Machine Learning (Theory)


Yes , I am applying

Tags: General jl@ 6:43 pm

Every year about now hundreds of applicants apply for a research/teaching job with the timing governed by the university recruitment schedule. This time, it’s my turn—the hat’s in the ring, I am a contender, etc… What I have heard is that this year is good in both directions—both an increased supply and an increased demand for machine learning expertise.

I consider this post a bit of an abuse as it is neither about general research nor machine learning. Please forgive me this once.

My hope is that I will learn about new places interested in funding basic research—it’s easy to imagine that I have overlooked possibilities.

I am not dogmatic about where I end up in any particular way. Several earlier posts detail what I think of as a good research environment, so I will avoid a repeat. A few more details seem important:

  1. Application. There is often a tension between basic research and immediate application. This tension is not as strong as might be expected in my case. As evidence, many of my coauthors of the last few years are trying to solve particular learning problems and I strongly care about whether and where a learning theory is useful in practice.
  2. Duration. I would like my next move to be of indefinite duration.

Feel free to email me ( if there is a possibility you think I should consider.


Machine Learning Thoughts

Tags: General jl@ 12:04 am

I added a link to Olivier Bousquet’s machine learning thoughts blog. Several of the posts may be of interest.


Is the Google way the way for machine learning?

Tags: General jl@ 5:36 pm

Urs Hoelzle from Google gave an invited presentation at NIPS. In the presentation, he strongly advocates interacting with data in a particular scalable manner which is something like the following:

  1. Make a cluster of machines.
  2. Build a unified filesystem. (Google uses GFS, but NFS or other approaches work reasonably well for smaller clusters.)
  3. Interact with data via MapReduce.

Creating a cluster of machines is, by this point, relatively straightforward.
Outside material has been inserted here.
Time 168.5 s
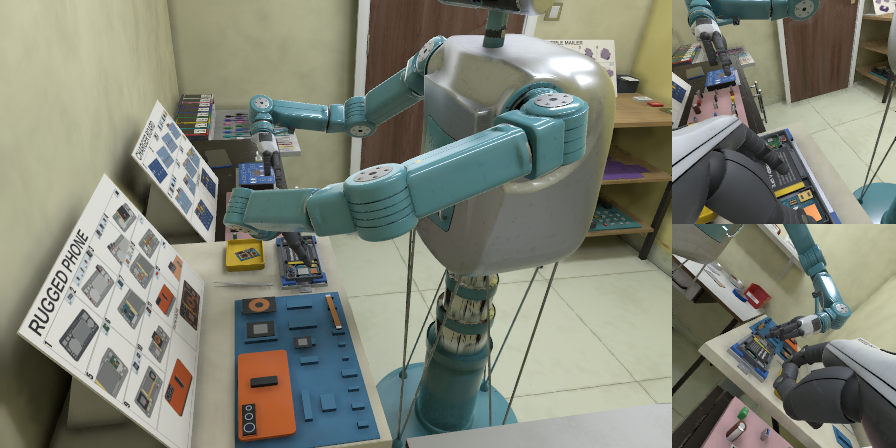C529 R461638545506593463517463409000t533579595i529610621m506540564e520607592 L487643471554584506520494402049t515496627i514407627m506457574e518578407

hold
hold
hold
Unified filesystems are a little bit tricky—GFS is capable by design of essentially unlimited speed throughput to disk. NFS can bottleneck because all of the data has to move through one machine. Nevertheless, this may not be a limiting factor for smaller clusters.

MapReduce is a programming paradigm. Essentially, it is a combination of a data element transform (map) and an agreggator/selector (reduce). These operations are highly parallelizable and the claim is that they support the forms of data interaction which are necessary.
Apparently, the Nutch project has an open source implementation of mapreduce (but this is clearly the most nonstandard element).
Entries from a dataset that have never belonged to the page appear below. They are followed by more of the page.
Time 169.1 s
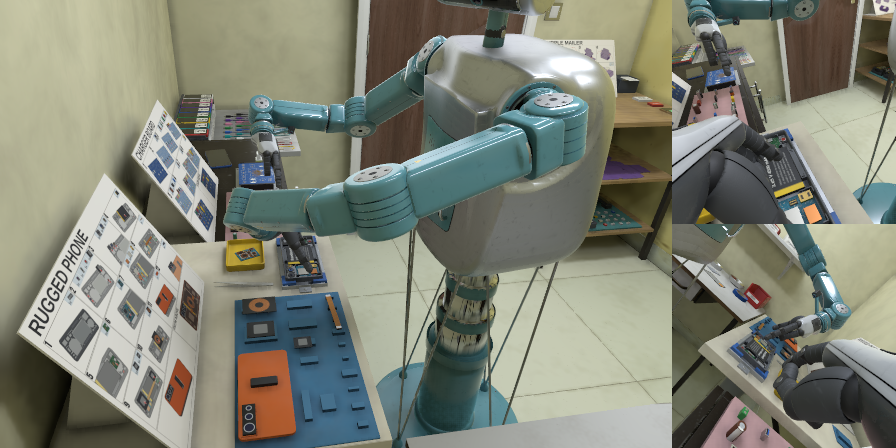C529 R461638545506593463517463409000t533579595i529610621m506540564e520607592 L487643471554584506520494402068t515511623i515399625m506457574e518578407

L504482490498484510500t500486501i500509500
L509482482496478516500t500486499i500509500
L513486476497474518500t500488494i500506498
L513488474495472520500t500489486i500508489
Shifting towards this paradigm has several effects:

  1. It makes “big data” applications more viable.
  2. It makes some learning algorithms more viable than others. One way to think about this is in terms of statistical query learning algorithms. The (generalized) notion of statistical query algorithms is algorithms that rely upon only the results of expections of a (relatively small) number of functions. Any such algorithm can be implemented via mapreduce. The “naive bayes” algorithm and most decision tree algorithms can be easily phrased as statistical query algorithms. Support vector machines can (technically) be phrased as statistical query algorithms, but the number of queries scales with the number of datapoints. Gradient descent algorithms can also be phrased as statistical query algorithms. Learning algorithms which work on one example at a time are not generally statistical query algorithms.
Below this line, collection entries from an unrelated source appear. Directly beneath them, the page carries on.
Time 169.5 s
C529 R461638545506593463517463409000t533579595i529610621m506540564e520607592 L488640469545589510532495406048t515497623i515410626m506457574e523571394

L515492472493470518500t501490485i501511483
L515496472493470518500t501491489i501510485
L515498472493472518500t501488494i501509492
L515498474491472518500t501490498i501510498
    Another way to think about this is in terms of the complexity of the computation. Roughly speaking, as the amount of data scales, only O(n) or (perhaps) O(n log(n)) algorithms are tractable. This strongly favors online learning algorithms. Decision trees and naive bayes are (again) relatively reasonable. Support vector machines (or gaussian processes) encounter difficulties related to scaling.

There is a reasonable argument that the “low hanging fruit” of machine learning research is in the big data with enabling tools paradigm. This is because (a) the amount of data available has been growing far faster than the amount of computation and (b) we just haven’t had the tools to scale here, until recently.

I expect Urs is right: we should look in this direction.


The Webscience Future

Tags: General jl@ 10:47 am

The internet has significantly effected the way we do research but it’s capabilities have not yet been fully realized.

First, let’s acknowledge some known effects.

  1. Self-publishing By default, all researchers in machine learning (and more generally computer science and physics) place their papers online for anyone to download. The exact mechanism differs—physicists tend to use a central repository (Arxiv) while computer scientists tend to place the papers on their webpage. Arxiv has been slowly growing in subject breadth so it now sometimes used by computer scientists.
  2. Collaboration Email has enabled working remotely with coauthors. This has allowed collaborationis which would not otherwise have been possible and generally speeds research.

Now, let’s look at attempts to go further.

  1. Blogs (like this one) allow public discussion about topics which are not easily categorized as “a new idea in machine learning” (like this topic).
  2. Organization of some subfield of research. This includes Satinder Singh’s Reinforcement Learning pages, and, more generally books that have been placed online such as this one.
  3. Discussion Groups The kernel machines discussions provide a good example of some common format allowing discussion.
  4. Class notes have been placed online such as Avrim’s learning theory lecture notes.
  5. Wikipedia has an article on Machine Learning. The article gives a reasonable quick overview and is surely read by a very large number of people.
  6. Online Proceedings are now being used by several conferences such as NIPS.

Now, let’s consider some futures.

  1. Wikifuture Wikipedia becomes better to the point where it is a completely comprehensive listing of current research in machine learning. At some point, we-the-community realize this and begin to emphasize (and credit) information placed in wikipedia. This process reinforces itself to the point where “if it’s not in wikipedia, it doesn’t exist”.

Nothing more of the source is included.